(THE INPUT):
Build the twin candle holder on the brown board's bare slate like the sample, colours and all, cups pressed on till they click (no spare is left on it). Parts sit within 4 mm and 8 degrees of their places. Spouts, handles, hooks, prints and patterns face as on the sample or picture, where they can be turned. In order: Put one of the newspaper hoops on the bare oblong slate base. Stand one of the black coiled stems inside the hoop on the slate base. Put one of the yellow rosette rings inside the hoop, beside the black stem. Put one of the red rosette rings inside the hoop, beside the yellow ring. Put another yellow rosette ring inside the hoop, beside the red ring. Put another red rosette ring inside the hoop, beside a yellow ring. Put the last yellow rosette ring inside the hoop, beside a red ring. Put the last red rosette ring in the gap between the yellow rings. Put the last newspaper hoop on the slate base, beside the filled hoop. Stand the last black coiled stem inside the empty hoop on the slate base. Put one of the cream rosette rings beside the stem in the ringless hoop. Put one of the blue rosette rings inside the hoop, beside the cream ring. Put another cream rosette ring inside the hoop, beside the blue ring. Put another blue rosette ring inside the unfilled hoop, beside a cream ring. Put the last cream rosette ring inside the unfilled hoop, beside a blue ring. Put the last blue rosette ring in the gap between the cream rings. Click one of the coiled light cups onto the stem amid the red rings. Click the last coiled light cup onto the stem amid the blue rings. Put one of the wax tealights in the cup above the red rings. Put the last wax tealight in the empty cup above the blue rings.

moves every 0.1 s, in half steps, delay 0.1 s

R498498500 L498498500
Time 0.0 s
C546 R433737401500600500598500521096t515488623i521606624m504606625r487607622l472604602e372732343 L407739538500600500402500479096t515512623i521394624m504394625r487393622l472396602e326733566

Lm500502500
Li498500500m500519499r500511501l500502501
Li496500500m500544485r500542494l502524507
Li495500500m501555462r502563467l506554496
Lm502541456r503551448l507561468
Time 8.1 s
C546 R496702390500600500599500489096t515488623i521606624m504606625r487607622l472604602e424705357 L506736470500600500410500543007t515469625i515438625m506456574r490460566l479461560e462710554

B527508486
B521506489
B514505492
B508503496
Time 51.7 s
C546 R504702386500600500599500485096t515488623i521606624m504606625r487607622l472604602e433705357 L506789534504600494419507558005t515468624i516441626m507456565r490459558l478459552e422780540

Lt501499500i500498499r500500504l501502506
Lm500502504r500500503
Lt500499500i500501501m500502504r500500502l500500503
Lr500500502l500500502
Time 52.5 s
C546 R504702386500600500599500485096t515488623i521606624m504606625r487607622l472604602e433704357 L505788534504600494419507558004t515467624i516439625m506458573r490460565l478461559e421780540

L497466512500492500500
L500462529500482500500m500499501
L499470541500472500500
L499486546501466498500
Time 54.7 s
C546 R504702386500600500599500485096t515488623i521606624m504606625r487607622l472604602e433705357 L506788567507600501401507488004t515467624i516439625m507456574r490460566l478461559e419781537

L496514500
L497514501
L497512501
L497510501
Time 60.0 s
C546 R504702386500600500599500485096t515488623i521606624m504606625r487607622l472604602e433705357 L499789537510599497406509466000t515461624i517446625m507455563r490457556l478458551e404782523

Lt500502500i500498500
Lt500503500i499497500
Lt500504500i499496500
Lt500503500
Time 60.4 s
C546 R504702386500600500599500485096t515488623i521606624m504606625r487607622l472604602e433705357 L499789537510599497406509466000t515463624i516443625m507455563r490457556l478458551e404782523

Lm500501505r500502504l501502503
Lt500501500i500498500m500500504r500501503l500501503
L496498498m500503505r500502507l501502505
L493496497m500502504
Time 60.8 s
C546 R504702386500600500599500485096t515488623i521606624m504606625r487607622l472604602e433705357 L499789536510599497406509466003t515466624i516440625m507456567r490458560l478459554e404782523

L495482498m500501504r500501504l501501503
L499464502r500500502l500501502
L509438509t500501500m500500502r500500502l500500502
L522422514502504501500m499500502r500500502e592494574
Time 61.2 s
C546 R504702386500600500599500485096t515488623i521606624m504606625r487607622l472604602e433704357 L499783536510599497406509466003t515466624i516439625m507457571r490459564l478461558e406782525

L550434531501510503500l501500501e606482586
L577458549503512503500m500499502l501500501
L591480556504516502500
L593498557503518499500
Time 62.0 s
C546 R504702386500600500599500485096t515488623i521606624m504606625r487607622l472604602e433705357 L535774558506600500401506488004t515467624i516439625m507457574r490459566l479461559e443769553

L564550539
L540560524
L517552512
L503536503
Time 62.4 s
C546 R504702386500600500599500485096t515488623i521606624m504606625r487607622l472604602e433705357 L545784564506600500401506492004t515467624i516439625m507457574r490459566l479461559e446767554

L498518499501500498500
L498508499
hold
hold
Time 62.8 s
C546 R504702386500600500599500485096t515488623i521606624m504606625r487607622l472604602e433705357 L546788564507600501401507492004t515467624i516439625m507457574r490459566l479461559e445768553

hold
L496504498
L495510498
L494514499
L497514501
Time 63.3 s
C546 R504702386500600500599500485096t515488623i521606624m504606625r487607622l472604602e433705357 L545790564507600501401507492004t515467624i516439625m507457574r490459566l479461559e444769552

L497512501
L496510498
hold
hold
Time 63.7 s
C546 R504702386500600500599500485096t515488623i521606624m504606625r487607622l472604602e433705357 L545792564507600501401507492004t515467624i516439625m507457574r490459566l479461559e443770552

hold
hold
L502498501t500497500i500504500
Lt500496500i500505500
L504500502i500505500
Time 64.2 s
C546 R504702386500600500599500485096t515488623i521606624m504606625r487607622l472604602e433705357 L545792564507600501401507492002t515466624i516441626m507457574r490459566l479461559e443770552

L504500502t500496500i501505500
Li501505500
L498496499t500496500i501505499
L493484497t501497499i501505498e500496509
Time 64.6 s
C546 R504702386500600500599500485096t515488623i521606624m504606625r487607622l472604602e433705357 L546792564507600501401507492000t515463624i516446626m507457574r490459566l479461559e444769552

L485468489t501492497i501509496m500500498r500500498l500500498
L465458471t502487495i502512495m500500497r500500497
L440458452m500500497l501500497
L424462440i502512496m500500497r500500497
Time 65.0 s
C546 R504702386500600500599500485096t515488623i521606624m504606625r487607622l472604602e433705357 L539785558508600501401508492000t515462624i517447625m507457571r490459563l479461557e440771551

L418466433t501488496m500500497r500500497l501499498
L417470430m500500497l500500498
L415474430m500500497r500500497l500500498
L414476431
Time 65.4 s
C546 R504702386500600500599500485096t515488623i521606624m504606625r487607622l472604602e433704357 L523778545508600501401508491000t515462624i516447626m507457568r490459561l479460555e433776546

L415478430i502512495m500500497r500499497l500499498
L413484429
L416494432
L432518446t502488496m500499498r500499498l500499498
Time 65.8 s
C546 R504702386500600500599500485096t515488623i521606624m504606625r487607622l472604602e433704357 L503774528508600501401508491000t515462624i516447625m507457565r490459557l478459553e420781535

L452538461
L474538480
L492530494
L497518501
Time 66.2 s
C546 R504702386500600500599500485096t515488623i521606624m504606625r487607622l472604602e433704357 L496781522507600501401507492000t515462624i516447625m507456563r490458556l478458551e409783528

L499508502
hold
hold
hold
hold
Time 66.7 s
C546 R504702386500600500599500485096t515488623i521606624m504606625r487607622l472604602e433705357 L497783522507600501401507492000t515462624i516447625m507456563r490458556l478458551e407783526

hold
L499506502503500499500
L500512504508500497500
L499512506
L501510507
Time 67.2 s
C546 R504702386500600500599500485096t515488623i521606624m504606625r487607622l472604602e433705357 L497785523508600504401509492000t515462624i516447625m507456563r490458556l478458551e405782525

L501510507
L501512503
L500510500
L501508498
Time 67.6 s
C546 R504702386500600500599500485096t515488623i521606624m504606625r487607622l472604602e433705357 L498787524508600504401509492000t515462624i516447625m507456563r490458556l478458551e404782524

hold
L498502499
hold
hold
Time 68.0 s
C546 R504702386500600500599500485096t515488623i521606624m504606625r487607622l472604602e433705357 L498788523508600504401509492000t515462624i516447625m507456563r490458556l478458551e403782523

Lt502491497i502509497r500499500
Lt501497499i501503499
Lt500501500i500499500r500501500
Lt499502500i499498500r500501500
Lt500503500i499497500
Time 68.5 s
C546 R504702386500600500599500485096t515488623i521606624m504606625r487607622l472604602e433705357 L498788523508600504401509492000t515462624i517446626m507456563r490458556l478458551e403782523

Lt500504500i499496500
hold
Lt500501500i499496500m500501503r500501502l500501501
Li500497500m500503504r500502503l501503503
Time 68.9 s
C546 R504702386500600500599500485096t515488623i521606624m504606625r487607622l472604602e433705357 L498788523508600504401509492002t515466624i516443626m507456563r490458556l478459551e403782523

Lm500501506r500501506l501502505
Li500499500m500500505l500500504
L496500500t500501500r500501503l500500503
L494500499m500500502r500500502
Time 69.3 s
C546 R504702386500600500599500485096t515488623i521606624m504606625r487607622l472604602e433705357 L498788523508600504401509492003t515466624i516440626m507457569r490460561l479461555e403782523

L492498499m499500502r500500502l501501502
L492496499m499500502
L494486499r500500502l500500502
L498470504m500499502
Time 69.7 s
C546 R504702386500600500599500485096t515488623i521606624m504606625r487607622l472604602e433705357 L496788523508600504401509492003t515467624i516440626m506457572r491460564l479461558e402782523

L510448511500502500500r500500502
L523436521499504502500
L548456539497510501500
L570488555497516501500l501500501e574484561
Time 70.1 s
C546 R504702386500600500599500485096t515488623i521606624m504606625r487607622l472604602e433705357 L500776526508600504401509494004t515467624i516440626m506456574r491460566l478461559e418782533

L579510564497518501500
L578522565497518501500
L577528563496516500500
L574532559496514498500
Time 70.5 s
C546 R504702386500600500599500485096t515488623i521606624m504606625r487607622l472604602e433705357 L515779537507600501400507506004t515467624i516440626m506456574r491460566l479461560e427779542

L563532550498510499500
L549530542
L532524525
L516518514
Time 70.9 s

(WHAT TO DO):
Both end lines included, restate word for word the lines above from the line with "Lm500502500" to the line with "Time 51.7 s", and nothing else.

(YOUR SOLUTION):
Lm500502500
Li498500500m500519499r500511501l500502501
Li496500500m500544485r500542494l502524507
Li495500500m501555462r502563467l506554496
Lm502541456r503551448l507561468
Time 8.1 s
C546 R496702390500600500599500489096t515488623i521606624m504606625r487607622l472604602e424705357 L506736470500600500410500543007t515469625i515438625m506456574r490460566l479461560e462710554

B527508486
B521506489
B514505492
B508503496
Time 51.7 s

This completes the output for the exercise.